The Physics Police

The Physics Police

Friday, June 21, 2013

Hollow Earth

Today I heard about an hypothesis from the 18th century called Hollow Earth, which supposes the Earth to be hollow. I figured such a space vessel would be possible to construct, with air on the inside, and a hard shell around it. Here is what I discovered...

Constants:
G is the gravitational constant.
P is Earth-normal Atmospheric pressure.
ρshell is the mass density of the shell, assume solid iron.
ρair is the mass density of the inner, Earth-like atmosphere.
Variables:
r is the radius of the world.
s is the thickness of the iron shell.
The Air pressure is balanced by weight of shell is:
(1) P = (m * g) / 2
Why did I divide by two, you ask? Well, the force of gravity falls off, linear, from g gravity at the surface, to 0 on the inside of the shell, so the average weight is half g.

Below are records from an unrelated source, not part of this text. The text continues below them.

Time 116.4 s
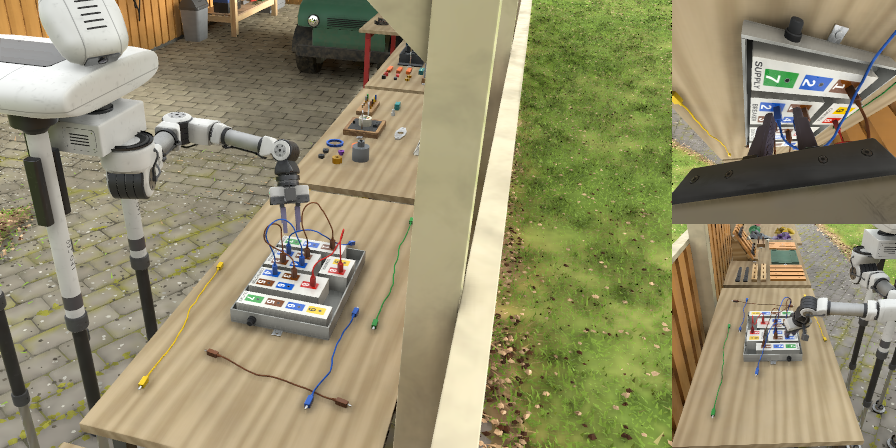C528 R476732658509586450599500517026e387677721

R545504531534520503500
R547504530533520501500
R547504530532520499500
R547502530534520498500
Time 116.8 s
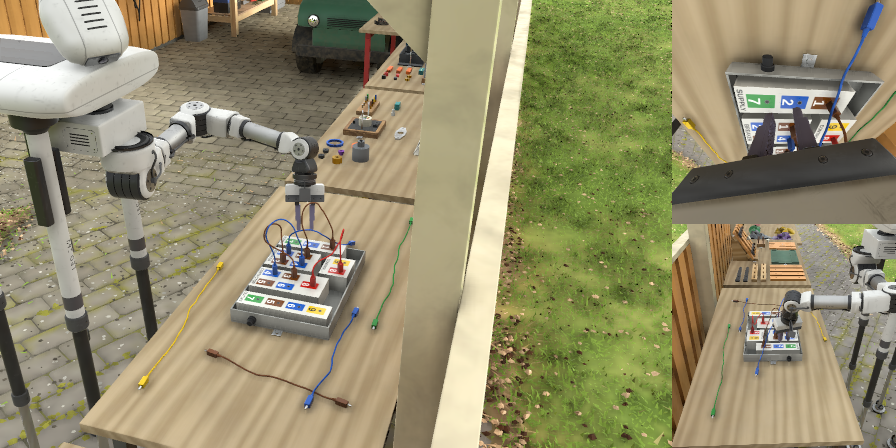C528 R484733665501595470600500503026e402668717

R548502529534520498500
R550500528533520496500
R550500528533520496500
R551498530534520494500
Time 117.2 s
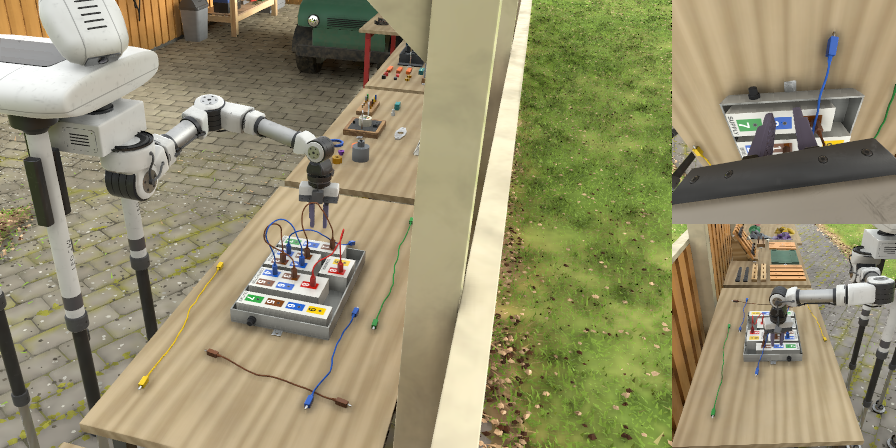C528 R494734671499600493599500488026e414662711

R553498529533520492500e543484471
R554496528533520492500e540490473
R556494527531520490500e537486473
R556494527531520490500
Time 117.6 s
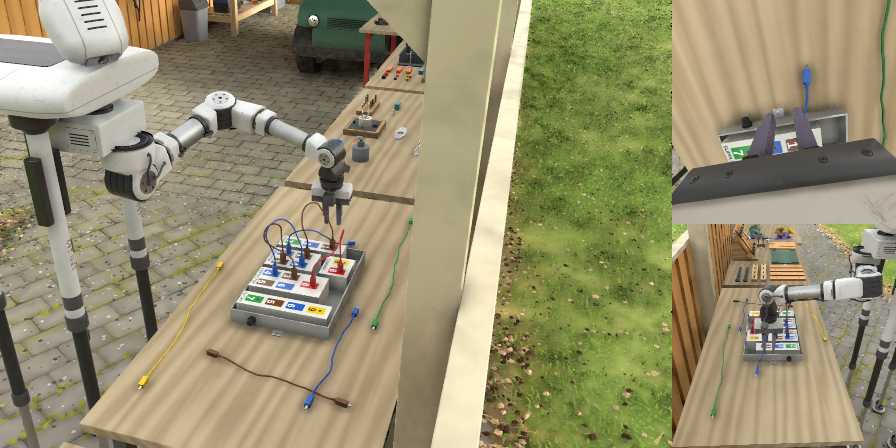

Mass of a square meter slice of the shell is:
(2) m = ρshell * Vslice
Assume that one meter is small compared to the curvature of the shell.
The volume of a square meter slice of the shell is:
(3) Vslice = (1 meter)2 * (s)
Surface gravity on Hollow World is:
(4) g = (G * M) / r2
The total mass of the planet, shell plus atmosphere, is:
(5) M = ρshell * Vshell + ρair * Vair
The volume of the metal shell is a difference of two spheres:
(6) Vshell = Vworld - Vair
The volume of the world is:
(7) Vworld = (4π/3) * r3
The volume of the atmosphere is:
(8) Vair = (4π/3) * (r - s)3
Putting it all together, we have an equation with only two variables:
(9) P = (ρshell * s * ((G * ((4π/3) * ((ρshell * (r3 - (r - s)3)) + (ρair * (r - s)3)))) / r2)) / 2
Graphing this last equation shows us the possible configurations of Hollow World.

654000=1.1006*10^-6*y*x^-2*(7874*x^3+(x-y)^3*-7872)
The horizontal axis is the r, the radius of the world, in meters.
The vertical access is s, the thickness of the iron shell, also in meters.

Notice that upper left is desaturated, because it's meaningless for the thickness to be larger than the radius. The function quickly drops down to around 5 km thick shell around a world with radius between 100 km (that's no moon) and 10,000 km (super-Earth).

For an object as large as the sun, the thickness would be 0.684 km. It keeps getting thinner because the surface gravity gets stronger, pulling down more on the shell, while the inside pressure stays the same. As a result, less and less thickness is required to do the job.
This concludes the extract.